Der „kleine Parteitag“war allein zur Entscheidung über den Koalitionsvertrag einberufen worden. Am kommenden Wochenende wird die SPD dann ihren regulären Parteitag abhalten, bei dem es auch um wichtige personelle Weichenstellungen geht. So wird Norbert Walter-Borjans sich aus der Parteispitze zurückziehen, die er bislang gemeinsam mit Saskia Esken bildet. Seinen Platz soll Lars Klingbeil übernehmen. Der noch amtierende Generalsekretär hat die SPD-Kampagne für die Bundestagswahl verantwortet und anschließend für die SPD-Seite die Koalitionsverhandlungen moderiert. „Ich bin wahnsinnig stolz auf das, was wir da gemeinsam verhandelt haben“, sagt Klingbeil. Neuer Generalsekretär soll Kevin Kühnert werden, der frühere Juso-Chef, der Olaf Scholz einst als Parteichef verhindert hatte. Nun ist er bald qua Amt für die Kampagne zur Wiederwahl von Scholz als Bundeskanzler in vier Jahren zuständig.

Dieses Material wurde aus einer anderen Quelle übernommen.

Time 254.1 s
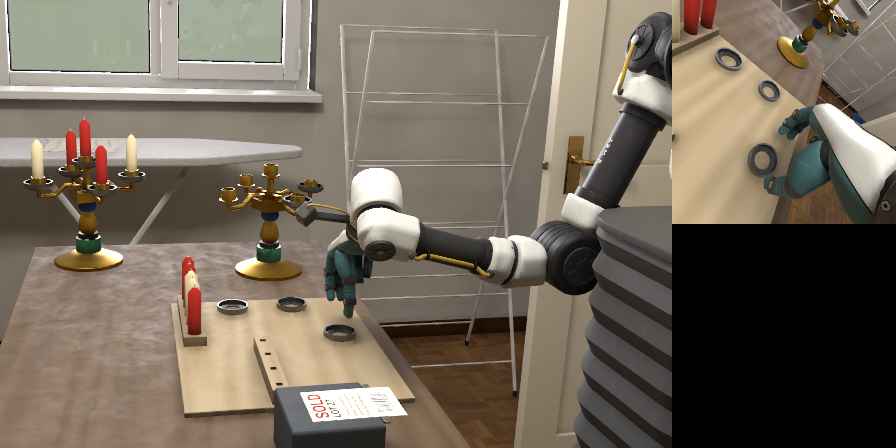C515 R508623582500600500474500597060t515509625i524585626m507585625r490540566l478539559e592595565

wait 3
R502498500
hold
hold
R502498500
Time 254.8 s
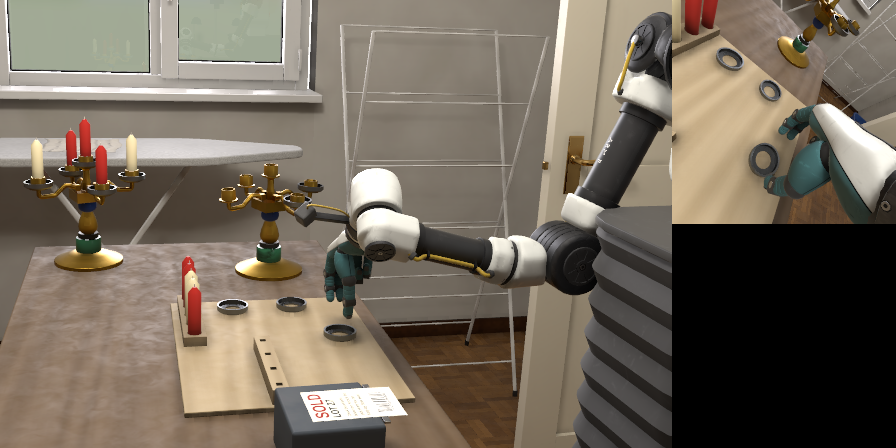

Wie sich die Zeiten doch ändern bei der SPD. Vor knapp vier Jahren hatte die Partei nur äußerst widerstrebend den Gang in eine weitere Große Koalition mit der Union angetreten. Zahlreiche prominente Sozialdemokratinnen und Sozialdemokraten wären lieber in die Opposition gegangen. Die Entscheidungen fällte schließlich die Basis. Rund zwei Drittel der Mitglieder, die ihre Stimmen abgaben, waren dann doch fürs Mitregieren. Dass nach dem Wahlsieg im September am Regierungswillen der SPD diesmal keinerlei Zweifel besteht, war dagegen klar. Statt auf einen Mitgliederentscheid setzte die Partei wieder auf einen Parteitag. Auf dem stimmen schließlich 98,8 Prozent der Delegierten für die Ampel. Mit lang anhaltendem Applaus wird das Ergebnis quittiert.
Die SPD hat, anders als Grüne und FDP, noch nicht bekannt gegeben, mit welchen Persönlichkeiten sie die ihr zustehenden Ministerien besetzen will. An diesem Montag dürfte feststehen, wer neben dem Kanzleramt die sechs Ressorts Innen und Heimat, Arbeit und Soziales, Verteidigung, Gesundheit, Bauen sowie Wirtschaftliche Zusammenarbeit und Entwicklung übernimmt. Am Mittwoch soll Olaf Scholz vom Bundestag als Nachfolger von Angela Merkel (CDU) zum Kanzler gewählt werden.